21,000 GM jobs go and factories closed as auto icon crashes and burns

June 1st, 2009 - 11:00 pm ICT by John Le Fevre  

General Motors American automobile maker General Motors became the largest US corporation to file for bankruptcy when it filed papers with a federal clerk in Lower Manhattan today.

The Chapter 11 bankruptcy filing, part of a restructuring plan nutted out late last week, will see the US Federal Government owning 60 percent of the American icon and the Canadian Government 12 percent.

In its bankruptcy petition, GM said it had $US82.3 billion in assets and $US172.8 billion in debts.

Its largest creditors were listed as Wilmington Trust Company, representing a group of bondholders holding $US22.8 billion in debts, and affiliates of the United Auto Workers union, representing nearly $US20.6 billion in employee obligations.

In a court affidavit, Fritz Henderson, GMs chief executive, said that bankruptcy and a Treasury-sponsored sale of General Motors’ assets to a so-called “New GM” were the automaker’s only option to move forward.

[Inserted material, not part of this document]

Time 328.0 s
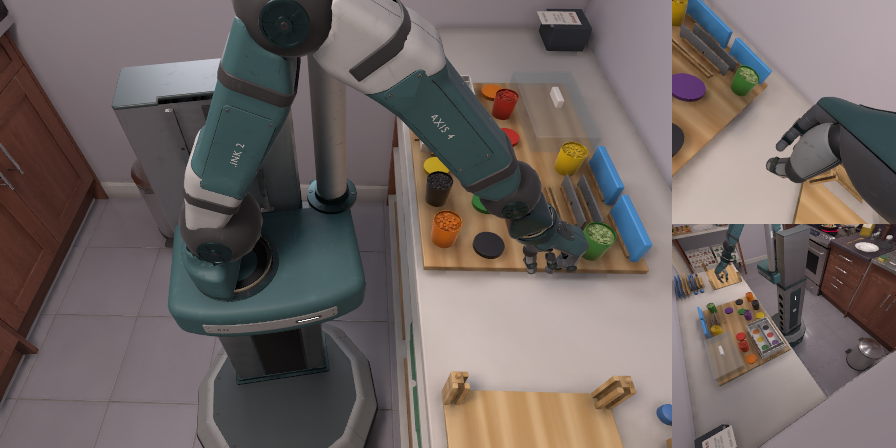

Failing that, he said, the company faced liquidation.

Under the plan American taxpayers will invest an additional $US30 billion in the company, which received $US19.4 billion in loans last March just to stay afloat.

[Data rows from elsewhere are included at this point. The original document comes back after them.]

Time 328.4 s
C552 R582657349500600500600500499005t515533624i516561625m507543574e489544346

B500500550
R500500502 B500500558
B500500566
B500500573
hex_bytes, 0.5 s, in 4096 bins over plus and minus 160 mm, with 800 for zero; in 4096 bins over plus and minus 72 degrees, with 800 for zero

The company will shed 21,000 union jobs and close between 12 and 20 factories, while 40 percent of the company’s 6,000 dealers will close

Among the plants to be shut are those in Michigan, Indiana, Ohio and Delaware, and plants in Tennessee and elsewhere in Michigan have been put on standby.

GM also plans to reopen a shuttered U.S. factory to build subcompact cars. The retooled factory will be able to build 160,000 cars a year and create 1,200 jobs, offsetting some of the 21,000 that will be lost when 14 factories are shut before the end of next year.”

A relieved Robert Lutz, GMs vice chairman, said that “for the first time in our history, the American auto industry has the ear of the administration. Their number one goal is to make us successful.”